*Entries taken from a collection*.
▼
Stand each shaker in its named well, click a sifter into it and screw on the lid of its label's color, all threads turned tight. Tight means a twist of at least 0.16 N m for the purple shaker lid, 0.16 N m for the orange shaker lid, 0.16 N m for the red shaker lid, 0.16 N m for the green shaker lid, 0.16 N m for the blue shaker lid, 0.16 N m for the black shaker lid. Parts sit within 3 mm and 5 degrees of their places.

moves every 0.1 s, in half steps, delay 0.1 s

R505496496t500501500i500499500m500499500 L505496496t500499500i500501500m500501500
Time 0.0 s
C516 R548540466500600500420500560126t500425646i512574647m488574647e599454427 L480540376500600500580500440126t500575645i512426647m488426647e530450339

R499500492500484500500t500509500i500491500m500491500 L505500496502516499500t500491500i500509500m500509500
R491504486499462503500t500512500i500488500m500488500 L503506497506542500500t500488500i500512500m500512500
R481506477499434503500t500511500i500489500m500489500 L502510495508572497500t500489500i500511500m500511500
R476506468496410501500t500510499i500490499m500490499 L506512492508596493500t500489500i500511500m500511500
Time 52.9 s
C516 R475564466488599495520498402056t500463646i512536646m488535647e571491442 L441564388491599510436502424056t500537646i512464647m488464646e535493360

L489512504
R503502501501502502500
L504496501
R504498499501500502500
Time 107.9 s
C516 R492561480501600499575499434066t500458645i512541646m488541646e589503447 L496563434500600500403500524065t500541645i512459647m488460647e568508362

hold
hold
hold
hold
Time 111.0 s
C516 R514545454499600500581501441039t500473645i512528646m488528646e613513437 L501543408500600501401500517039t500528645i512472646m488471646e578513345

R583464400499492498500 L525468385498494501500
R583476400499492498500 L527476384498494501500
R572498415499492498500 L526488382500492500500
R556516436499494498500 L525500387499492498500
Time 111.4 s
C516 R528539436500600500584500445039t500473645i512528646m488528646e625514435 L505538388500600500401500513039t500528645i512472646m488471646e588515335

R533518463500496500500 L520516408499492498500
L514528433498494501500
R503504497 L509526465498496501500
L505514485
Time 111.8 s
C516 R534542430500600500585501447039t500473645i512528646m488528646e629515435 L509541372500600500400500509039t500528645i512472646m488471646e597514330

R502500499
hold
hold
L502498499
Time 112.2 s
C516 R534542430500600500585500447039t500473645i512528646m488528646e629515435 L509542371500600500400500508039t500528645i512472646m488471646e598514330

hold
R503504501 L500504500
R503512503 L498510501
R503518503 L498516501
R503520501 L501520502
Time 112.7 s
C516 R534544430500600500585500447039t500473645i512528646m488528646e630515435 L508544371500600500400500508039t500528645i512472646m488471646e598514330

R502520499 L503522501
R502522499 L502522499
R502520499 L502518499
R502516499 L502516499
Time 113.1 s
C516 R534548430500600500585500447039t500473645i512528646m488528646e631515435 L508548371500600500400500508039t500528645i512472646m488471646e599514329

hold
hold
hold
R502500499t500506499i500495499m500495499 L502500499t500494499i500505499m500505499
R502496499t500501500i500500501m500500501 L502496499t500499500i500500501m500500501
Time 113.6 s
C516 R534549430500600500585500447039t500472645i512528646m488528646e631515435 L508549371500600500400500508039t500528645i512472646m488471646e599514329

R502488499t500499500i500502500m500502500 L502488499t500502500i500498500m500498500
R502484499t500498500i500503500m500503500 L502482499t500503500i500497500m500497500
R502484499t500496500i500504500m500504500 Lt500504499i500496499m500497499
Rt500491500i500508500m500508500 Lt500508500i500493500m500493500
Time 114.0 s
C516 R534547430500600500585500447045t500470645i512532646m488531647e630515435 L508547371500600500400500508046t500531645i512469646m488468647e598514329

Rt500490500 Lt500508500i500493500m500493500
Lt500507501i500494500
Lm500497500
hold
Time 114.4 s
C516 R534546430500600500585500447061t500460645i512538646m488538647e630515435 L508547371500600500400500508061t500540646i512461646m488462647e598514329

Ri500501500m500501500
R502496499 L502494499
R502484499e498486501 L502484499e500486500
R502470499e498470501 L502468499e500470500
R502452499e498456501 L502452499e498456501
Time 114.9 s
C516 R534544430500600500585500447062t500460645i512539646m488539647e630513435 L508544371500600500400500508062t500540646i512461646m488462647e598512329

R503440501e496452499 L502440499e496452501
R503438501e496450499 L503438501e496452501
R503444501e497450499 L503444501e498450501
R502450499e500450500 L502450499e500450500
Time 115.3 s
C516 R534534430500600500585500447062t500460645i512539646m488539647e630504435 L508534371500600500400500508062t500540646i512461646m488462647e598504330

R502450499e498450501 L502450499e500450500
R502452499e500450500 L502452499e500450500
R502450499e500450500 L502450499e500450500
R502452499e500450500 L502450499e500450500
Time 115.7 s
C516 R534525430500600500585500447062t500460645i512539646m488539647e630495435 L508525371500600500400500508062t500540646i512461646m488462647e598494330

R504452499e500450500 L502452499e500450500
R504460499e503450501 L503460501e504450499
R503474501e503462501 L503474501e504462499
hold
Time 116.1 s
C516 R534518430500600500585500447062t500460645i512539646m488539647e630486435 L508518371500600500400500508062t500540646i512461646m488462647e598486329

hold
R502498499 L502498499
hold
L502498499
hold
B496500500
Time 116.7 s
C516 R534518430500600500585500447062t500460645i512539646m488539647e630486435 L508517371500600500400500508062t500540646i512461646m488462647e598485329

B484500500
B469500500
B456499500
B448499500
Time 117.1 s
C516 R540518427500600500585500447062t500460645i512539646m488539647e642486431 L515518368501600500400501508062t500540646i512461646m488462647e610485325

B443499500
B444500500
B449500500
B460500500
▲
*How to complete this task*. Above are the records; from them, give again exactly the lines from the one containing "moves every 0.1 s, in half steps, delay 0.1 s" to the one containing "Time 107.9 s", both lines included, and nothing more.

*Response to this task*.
moves every 0.1 s, in half steps, delay 0.1 s

R505496496t500501500i500499500m500499500 L505496496t500499500i500501500m500501500
Time 0.0 s
C516 R548540466500600500420500560126t500425646i512574647m488574647e599454427 L480540376500600500580500440126t500575645i512426647m488426647e530450339

R499500492500484500500t500509500i500491500m500491500 L505500496502516499500t500491500i500509500m500509500
R491504486499462503500t500512500i500488500m500488500 L503506497506542500500t500488500i500512500m500512500
R481506477499434503500t500511500i500489500m500489500 L502510495508572497500t500489500i500511500m500511500
R476506468496410501500t500510499i500490499m500490499 L506512492508596493500t500489500i500511500m500511500
Time 52.9 s
C516 R475564466488599495520498402056t500463646i512536646m488535647e571491442 L441564388491599510436502424056t500537646i512464647m488464646e535493360

L489512504
R503502501501502502500
L504496501
R504498499501500502500
Time 107.9 s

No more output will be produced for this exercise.